A Dirty Job

Kenny Finds a sweet story in, well, crap.

By Christopher Wood on June 19, 2008

WARNING: Foul language contained within



An afternoon of stomach-churning carnival rides and greasy vendor food usually has us searching for the nearest Honey Bucket. Squatting in those confining plastic toilets, we probably don’t take time to acknowledge the fact that someone handles all our waste after the festival ends. Such unpleasant thoughts we tend to flush from our minds.



The 2006 film Kenny brings to the surface a subject we normally cringe at: poop and pee. Its eponymous hero installs and cleans public waste receptacles for a living. Almost two hours of excrement — sounds like the perfect vehicle for Adam Sandler’s juvenile brand of comedy, right? — Kenny actually hails from Australia, and makes its North American premiere at the Grand this Friday. Already having garnered multiple awards and won fans Down Under, Kenny smartly avoids the easy raunchiness of its premise, instead painting an enjoyable and sympathetic picture of a man — and occupation — that society ignores.



Kenny Smyth takes pride in his work. A stocky thirtysomething ever in overalls, he spends his days as an employee for Splash Down (company motto: “We’re #1 at dealing with your Number Two!”). Other people’s business is his business, shall we say. The film’s amusing opening scene has Kenny on the phone with a prospective client, getting information on an upcoming show (“Will curry be served?”) and calculating the number of stalls needed based on a “piss-and-s*** ratio.” The man has it down to a science.



Kenny trudges the Aussie event circuit with his crewmates, the neurotic Pat and volatile Sammy, maintaining porta-potties whilst attending to the various problems that inevitably bubble up in this line of work. Wedding rings lost in sewage, toilets set aflame by hooligans, a naked bachelor handcuffed to a stall — Kenny confronts the disgusting and the surreal with admirable perseverance and a winning sense of humor.

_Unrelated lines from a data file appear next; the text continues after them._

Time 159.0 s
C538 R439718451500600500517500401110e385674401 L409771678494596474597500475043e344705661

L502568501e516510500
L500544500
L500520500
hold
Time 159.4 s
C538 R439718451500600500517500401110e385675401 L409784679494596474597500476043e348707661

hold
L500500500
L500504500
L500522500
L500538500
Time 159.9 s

Though his barrage of puns and one-liners revolve around the same topic, viewers won’t tire of hearing them. The comic actor Shane Jacobson plays Kenny with an easygoing lisp, which helps assimilate the jokes into the fabric of the story seamlessly. The humor becomes all the more endearing for it seems to radiate directly from the heart of this man’s humble life.



One cannot separate Kenny the “crap crawler” from Kenny the individual — a fact the people around him find difficult to accept. Clients in expensive suits refuse to shake his hand, and hoity-toity users of Kenny’s facilities — those who think their you-know-what don’t stink — turn up their noses at his presence. Family members are ashamed of him, particularly his brother and father (played by Jacobson’s real-life relatives). The cantankerous patriarch constantly bemoans his son’s vocation as a “glorified turd burglar.” When Kenny visits Father, he makes Kenny change out of his clean work clothes before stepping into his home.

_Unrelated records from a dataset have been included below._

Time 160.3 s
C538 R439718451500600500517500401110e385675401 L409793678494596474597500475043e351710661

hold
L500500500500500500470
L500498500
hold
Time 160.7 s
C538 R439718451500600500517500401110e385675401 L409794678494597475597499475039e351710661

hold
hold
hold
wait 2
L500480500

Other comedies might portray this protagonist as a shiftless loser afraid of joining the “real” workforce. Kenny’s odyssey to Nashville for the International Plumber and Cleaner Show later in the plot would usually serve as the hero’s chance to prove his mettle. But Kenny possesses self-confidence from the very start. He requires no sympathy and makes no apologies for what he does. It’s like what they say about dirty jobs: someone has to do them. The only party that must undergo a transformation in this conflict are those whose prejudices toward unappealing lines of work hinder them from enjoying relationships with decent people. When an attractive flight attendant manages to look past the overalls and initiate a sweet romance with Kenny, he finds what he lacks most: acceptance.



For a movie with crap on its brain, Kenny offers a surprisingly clean and refreshing change to the caustic gross-out comedies Hollywood pumps out.

Kenny

Stars: Shane Jacobson, Travis Golland, Chris Davis, Alf Scerri and Hayley Preusker.